18 Ocak 2019 Cuma

SUSKUNLAR MECLİSİ


kırmızı gül resimleri ile ilgili görsel sonucu

Bir zamanlar İran'da âlimler ve şairler, "Suskunlar Meclisi" ismiyle bir topluluk teşkil etmişlerdi. Otuz adet âzâsı vardı ve bunu hiç artırmıyorlardı. Buraya katılabilmenin ilk şartı; çok tefekkür etmek, az yazmak ve çok az konuşmaktı. 

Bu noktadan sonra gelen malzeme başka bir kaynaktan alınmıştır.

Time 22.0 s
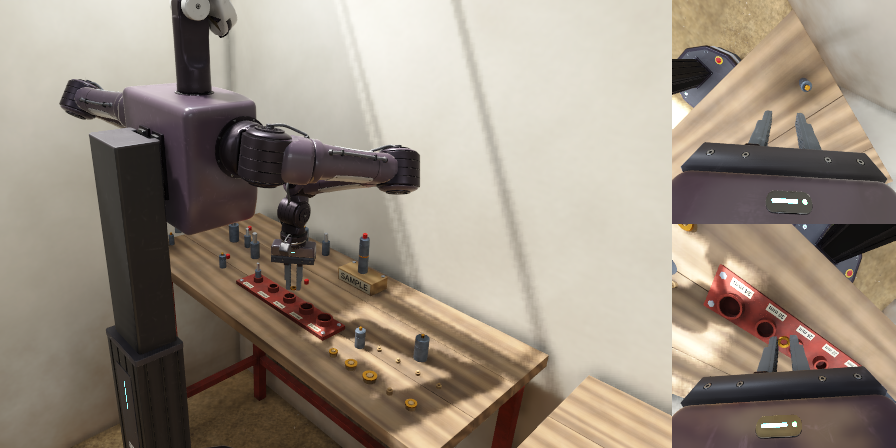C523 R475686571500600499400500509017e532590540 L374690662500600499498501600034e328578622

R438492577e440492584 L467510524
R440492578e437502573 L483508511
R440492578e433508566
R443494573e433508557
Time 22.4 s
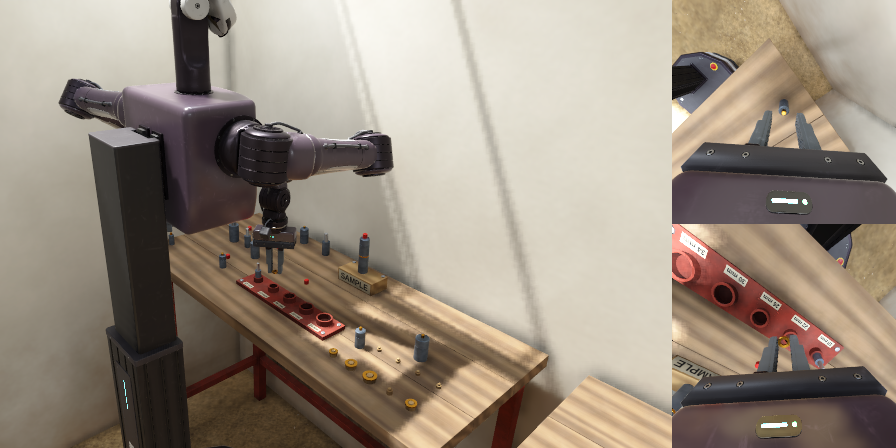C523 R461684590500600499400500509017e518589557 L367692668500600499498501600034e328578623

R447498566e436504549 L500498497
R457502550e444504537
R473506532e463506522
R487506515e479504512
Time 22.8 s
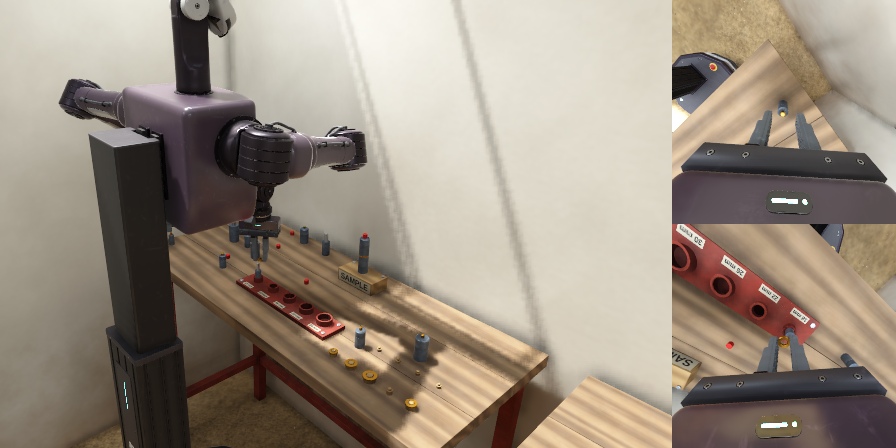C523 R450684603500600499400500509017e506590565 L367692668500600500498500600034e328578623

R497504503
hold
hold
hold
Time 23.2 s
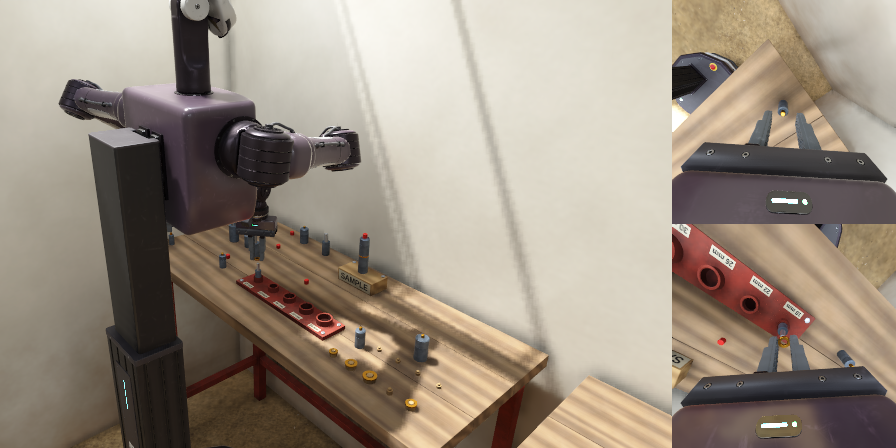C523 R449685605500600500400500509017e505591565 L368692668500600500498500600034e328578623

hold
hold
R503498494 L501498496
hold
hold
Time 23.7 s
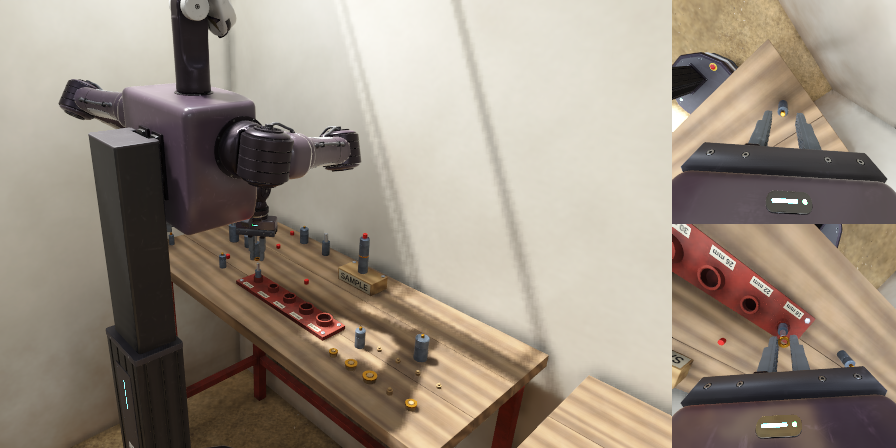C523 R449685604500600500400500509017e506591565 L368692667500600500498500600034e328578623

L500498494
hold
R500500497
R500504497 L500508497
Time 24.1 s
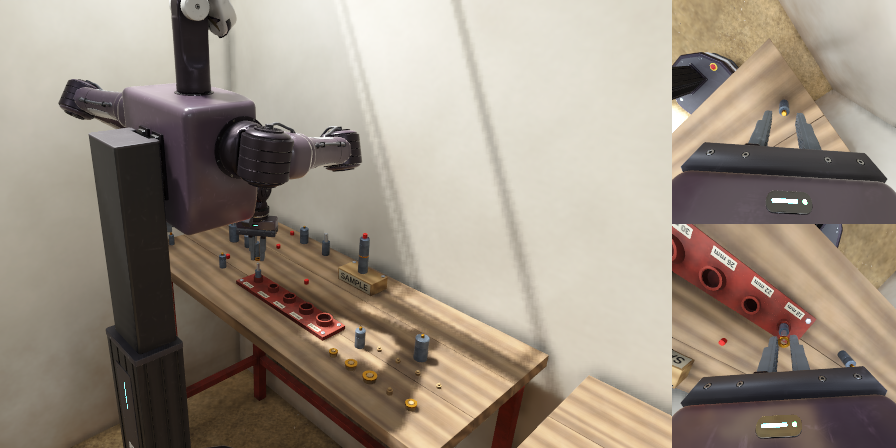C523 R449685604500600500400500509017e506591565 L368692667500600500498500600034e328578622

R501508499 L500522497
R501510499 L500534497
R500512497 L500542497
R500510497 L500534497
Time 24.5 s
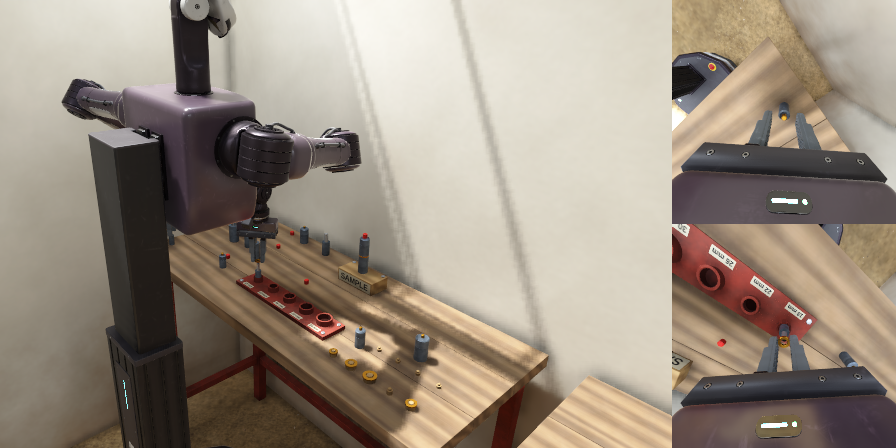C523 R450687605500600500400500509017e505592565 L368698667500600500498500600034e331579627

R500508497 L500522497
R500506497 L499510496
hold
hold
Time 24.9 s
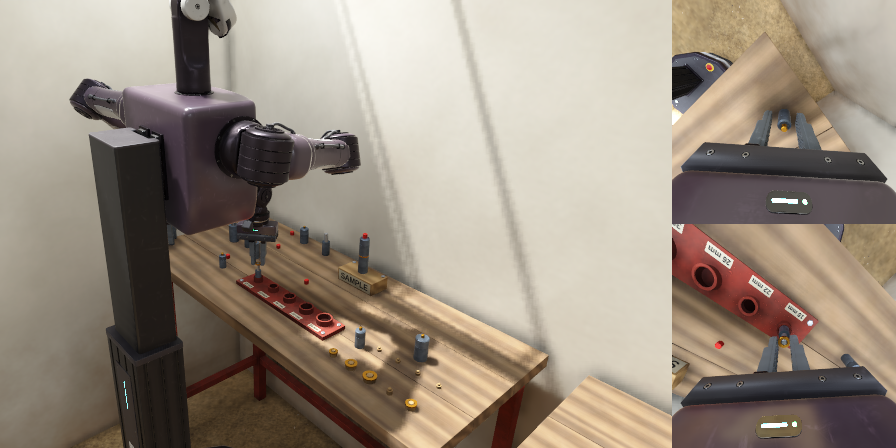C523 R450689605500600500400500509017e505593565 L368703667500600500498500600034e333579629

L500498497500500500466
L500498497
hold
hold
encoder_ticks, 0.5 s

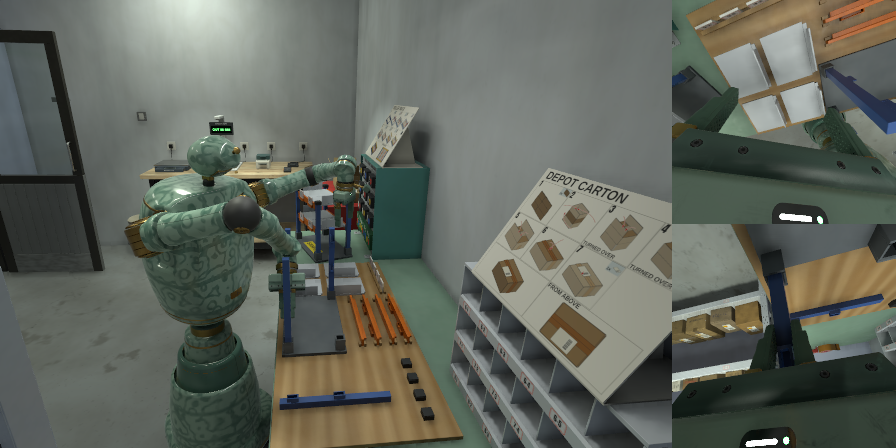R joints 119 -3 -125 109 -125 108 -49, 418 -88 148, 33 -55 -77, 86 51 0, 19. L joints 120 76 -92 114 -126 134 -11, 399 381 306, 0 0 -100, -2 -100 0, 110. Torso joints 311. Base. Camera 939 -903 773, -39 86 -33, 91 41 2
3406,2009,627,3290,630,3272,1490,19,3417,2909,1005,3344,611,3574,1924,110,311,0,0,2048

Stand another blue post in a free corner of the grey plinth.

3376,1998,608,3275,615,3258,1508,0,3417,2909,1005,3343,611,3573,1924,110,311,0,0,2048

O zamanın meşhur şair ve âlimlerinden olan Molla Cami, bu meclise katılmayı çok istiyordu. Günün birinde bu meclisin bir âzâsının vefât ettiği duyulunca, onun yerine geçebilmek için âlimlerin bulunduğu köşke gitti. Kendisini karşılayan kapıcıya bir şey söylemeden, ismini bir kağıda yazarak o esnada toplantı halinde bulunan meclise gönderdi.

Meclis üyeleri bu teklifi görünce biraz üzüldüler. Gelen âlim oraya layık biriydi, lâkin vefât edenin yerine başka birini almışlardı. Yeni bir âzâ için yer yoktu. 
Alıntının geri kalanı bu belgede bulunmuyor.